2.2. Approximation and classical continuum models
When used with caution, classical continuum models of nanoscale systems can be of substantial value in design and analysis. They represent the simplest level in a hierarchy of approximations of increasing accuracy, complexity, and difficulty.
Experience teaches the value of approximation in design. A typical design process starts with the generation and preliminary evaluation of many options, then selects a few options for further elaboration and evaluation, and finally settles on a detailed specification and analysis of a single preferred design. The first steps entail little commitment to a particular approach. The ease of exploring and comparing many qualitatively distinct approaches is at a premium, and drastic approximations often suffice to screen out the worst options. Even the final design and analysis does not require an exact calculation of physical behavior: approximations and compensating safety margins suffice. Accordingly, a design process can use different approximations at different stages, moving toward greater analytical accuracy and cost.
Approximation is inescapable because the most accurate physical models are computationally intractable. In macromechanical design, engineers employ approximations based on classical mechanics, neglecting quantum mechanics, the thermal excitation of mechanical motions, and the molecular structure of matter. Since macromechanical engineering blends into nanomechanical engineering with no clear line of demarcation, the approximations of macromechanical engineering offer a point of departure for exploring the nanomechanical realm.
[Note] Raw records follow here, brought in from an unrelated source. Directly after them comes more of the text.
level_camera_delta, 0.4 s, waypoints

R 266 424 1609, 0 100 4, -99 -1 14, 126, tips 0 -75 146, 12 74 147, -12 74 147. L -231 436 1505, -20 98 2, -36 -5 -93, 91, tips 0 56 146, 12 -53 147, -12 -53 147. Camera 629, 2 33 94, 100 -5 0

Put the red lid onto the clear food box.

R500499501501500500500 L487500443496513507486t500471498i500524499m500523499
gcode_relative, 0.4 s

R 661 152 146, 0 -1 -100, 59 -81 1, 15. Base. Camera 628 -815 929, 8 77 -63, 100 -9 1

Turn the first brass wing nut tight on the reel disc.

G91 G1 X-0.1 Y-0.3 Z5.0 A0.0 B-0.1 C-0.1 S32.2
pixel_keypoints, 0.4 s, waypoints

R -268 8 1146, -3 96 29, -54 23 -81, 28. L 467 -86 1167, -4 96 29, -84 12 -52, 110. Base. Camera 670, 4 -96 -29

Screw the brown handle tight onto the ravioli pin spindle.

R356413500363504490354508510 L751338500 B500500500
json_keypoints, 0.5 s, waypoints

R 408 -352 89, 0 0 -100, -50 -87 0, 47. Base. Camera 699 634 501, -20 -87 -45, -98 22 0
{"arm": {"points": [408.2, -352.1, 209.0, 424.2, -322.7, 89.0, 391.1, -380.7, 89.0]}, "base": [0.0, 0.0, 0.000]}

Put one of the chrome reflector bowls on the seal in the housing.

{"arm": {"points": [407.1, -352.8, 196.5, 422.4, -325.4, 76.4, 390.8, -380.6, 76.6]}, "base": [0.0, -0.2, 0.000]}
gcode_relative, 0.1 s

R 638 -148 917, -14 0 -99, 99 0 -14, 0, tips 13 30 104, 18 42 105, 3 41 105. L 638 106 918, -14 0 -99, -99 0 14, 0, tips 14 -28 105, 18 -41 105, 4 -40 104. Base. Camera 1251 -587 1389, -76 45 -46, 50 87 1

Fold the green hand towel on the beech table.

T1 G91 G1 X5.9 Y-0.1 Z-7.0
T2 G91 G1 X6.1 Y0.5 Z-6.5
In some circumstances, these approximations (with a few adaptations) provide an adequate basis for the design and analysis of nanoscale systems. In a broader range of circumstances, they provide an adequate basis for exploring design options and for conducting a preliminary analysis. In a yet broader range of circumstances, they provide a crude description to which one can compare more sophisticated approximations.
2.3. Scaling of classical mechanical systems
Nanomechanical systems are fundamental to molecular manufacturing and are useful in many of its products and processes. The widespread use in chemistry of molecular mechanics approximations together with the classical equations of motion (Sections 3.3, 4.2.3a) indicates the utility of describing nanoscale mechanical systems in terms of classical mechanics. This section describes scaling laws and magnitudes with the added approximation of continuous media.
2.3.1. Basic assumptions
The following discussion considers mechanical systems, neglecting fields and currents. Like later sections, it examines how different physical magnitudes depend on the size of a system (defined by a length parameter ) if all shape parameters and material properties (e.g., strengths, moduli, densities, coefficients of friction) are held constant.
A description of scaling laws must begin with choices that determine the scaling of dynamical variables. A natural choice is that of constant stress. This implies scale-independent elastic deformation, and hence scale-independent shape; since it results in scale-independent speeds, it also implies constancy of the space-time shapes describing the trajectories of moving parts. Some exemplar calculations are provided, based on material properties like those of diamond (Table 9.1): density ; Young's modulus ; and a low working stress ( times tensile strength) . This choice of materials often yields large parameter values (for speeds, accelerations, etc.) relative to those characteristic of more familiar engineering materials.
2.3.2. Magnitudes and scaling
Given constancy of stress and material strength, both the strength of a structure and the force it exerts scale with its cross-sectional area
Nanoscale devices accordingly exert only small forces: a stress of equals , or . Stiffness in shear, like stretching stiffness, depends on both area and length
and varies less rapidly with scale; a cubic nanometer block of has a stretching stiffness of . The bending stiffness of a rod scales in the same way
Given the above scaling relationships, the magnitude of the deformation under load
is proportional to scale, and hence the shape of deformed structures is scale invariant.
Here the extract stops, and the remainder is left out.